Hydrocephaly following fetal X irradiation.

Abstract

Ionizing radiation has its most profound effect on development during embryogenesis, particularly on the central nervous system. The neuroblast is the most radiosensitive element in the central nervous system and makes its appearance in the mouse embryo at seven days and in the human embryo on approximately the nineteenth gestation day. The most radiosensitive regions of the central nervous system change as the embryo grows and are probably related to the time lag for the appearance of these primitive neuroblast cells. Differentiation of the precursors takes place at various rates at the several sites. Thus, specific CNS anomalies depend on the age at which the embryo is exposed to x rays, rather than to the dose, although there is probably a threshold dose for each effect.

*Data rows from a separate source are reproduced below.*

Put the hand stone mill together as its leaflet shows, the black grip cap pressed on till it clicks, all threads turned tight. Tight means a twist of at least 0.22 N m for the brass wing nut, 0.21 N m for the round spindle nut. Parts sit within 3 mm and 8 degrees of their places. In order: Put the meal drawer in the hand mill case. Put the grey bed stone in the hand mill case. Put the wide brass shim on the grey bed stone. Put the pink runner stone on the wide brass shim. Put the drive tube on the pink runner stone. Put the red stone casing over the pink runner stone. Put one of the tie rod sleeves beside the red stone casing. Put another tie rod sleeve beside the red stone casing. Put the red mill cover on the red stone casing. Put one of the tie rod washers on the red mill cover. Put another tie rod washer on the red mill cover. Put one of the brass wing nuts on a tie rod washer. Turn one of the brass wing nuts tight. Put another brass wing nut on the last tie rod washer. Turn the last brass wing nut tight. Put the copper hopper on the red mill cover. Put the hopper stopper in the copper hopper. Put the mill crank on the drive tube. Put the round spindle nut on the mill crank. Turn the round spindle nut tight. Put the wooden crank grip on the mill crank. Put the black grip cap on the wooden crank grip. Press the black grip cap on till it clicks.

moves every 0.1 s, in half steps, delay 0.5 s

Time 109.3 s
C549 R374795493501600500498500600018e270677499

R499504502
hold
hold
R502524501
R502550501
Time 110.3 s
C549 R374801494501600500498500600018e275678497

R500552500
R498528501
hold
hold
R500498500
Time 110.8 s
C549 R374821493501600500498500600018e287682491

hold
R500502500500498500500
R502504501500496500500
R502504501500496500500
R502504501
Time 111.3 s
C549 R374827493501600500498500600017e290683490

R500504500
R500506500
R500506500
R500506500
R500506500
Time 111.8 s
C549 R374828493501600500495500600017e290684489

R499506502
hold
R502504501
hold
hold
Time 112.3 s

Hicks (1) and Russell (2) have described a time table of malformations from experimental data on rats and have outlined a time scale comparing durations of pregnancy in mouse, rat, and man indicating the injuries produced by radiation at a given time in each species. Although conclusive data are lacking one can assume that selectively similar radiation damage to the central nervous system during identical stages of its development in the various animals is probable. Human data are difficult to evaluate because of lack of controls and deficient and often inaccurate dose data. Such extrapolations are precarious but nevertheless suggestive. One malformation encountered in human births is hydrocephalus. The etiology of this congenital anomaly has not been completely determined. Russell (3) believes that every case of hydrocephalus is due to some form of obstruction in the cerebrospinal fluid path. None of the cases she described was a result of x irradiation. Murphy (4) and Johnson (5) have reported single cases of hydrocephaly believed to be a result of therapeutic x irradiation. Because it is believed that some cases of human hydrocephalus may be due to radiation injury to the fetus, a study was designed to determine the doses and gestation ages showing statistically significant increments in radiation-induced hydrocephaly in the mouse. A technic for quantitatively assaying the degree of hydrocephalus is described, and the possible mechanisms for the development of hydrocephalus in mice are discussed.